I settled back in the seat and watched the blocks slide past. It was still the same old city I had known, and yet it seemed to me that now there was a leering quality about it, as if sly shapes might be peering out at one from the shadowed angles of the darkened buildings.
The driver asked me: “You never went coon hunting?”
“No, I never have. I do some duck hunting and sometimes go out to South Dakota for the pheasants.”
“Yeah,” he said, “I like ducks and pheasants, too. But when you come to coons, they are something special.”

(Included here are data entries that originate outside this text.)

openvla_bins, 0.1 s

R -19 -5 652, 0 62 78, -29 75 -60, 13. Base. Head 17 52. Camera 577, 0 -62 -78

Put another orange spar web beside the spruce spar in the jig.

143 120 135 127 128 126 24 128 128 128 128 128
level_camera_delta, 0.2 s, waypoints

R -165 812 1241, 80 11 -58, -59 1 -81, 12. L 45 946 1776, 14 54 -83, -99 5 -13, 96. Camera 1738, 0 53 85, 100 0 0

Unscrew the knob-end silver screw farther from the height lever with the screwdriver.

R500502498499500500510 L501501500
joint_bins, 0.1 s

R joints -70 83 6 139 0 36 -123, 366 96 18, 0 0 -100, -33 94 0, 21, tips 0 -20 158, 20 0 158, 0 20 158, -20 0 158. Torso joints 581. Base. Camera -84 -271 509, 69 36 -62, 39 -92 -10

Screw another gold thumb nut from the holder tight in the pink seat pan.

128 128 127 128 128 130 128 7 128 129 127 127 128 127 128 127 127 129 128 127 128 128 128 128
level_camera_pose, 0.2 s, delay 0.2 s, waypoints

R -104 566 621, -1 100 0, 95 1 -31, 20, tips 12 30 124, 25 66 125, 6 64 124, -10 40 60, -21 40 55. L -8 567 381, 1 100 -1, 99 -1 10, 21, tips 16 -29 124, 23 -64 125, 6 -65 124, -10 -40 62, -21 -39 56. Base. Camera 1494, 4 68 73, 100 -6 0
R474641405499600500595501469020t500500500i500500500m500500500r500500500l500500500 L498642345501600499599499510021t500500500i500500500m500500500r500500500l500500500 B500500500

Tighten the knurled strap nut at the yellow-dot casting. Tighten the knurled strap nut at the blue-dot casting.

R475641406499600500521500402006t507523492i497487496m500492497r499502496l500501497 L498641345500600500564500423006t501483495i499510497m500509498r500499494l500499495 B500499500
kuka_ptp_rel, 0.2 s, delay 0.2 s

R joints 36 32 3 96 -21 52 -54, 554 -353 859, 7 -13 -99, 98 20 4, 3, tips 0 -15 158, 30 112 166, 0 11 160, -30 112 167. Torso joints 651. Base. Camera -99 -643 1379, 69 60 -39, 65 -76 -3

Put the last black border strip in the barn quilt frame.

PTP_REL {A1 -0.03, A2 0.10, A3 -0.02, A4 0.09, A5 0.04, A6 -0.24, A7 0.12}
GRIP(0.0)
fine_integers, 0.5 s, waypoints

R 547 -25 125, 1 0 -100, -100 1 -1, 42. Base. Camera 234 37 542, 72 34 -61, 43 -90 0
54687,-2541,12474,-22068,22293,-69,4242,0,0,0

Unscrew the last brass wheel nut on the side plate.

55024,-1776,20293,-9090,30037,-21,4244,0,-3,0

He was silent for a moment, and then he said: “I guess, though, it’s each man to his own. With you it’s ducks and pheasants and with me it’s coons. And I know a man, a real gone old geezer, that messes around with skunks. He don’t think there’s nothing like a skunk. He makes friends with them. I swear he talks to them. He clucks and coos at them and they walk right up to him and climb up in his lap and let him pet them like a cat. Then, like as not, they go trailing home with him, like a happy dog. I tell you, it is unbelievable. It would scare you to see how he gets along with them. He lives in a shack out in the river hills and the place plumb crawls with skunks. He’s writing a book about them. He showed me the book. He’s writing it with pencil on a common dime-store tablet—the rough kind of paper that kids use at school. He sits there hunched over the table with a stub of a pencil he has to lick every now and then when it gets too faint, writing away at that book in the light of a smoky old lantern setting on the table. But, I tell you, mister, he can’t write for shucks and his spelling’s something terrible. And it’s a downright pity. For he’s got a book to write.”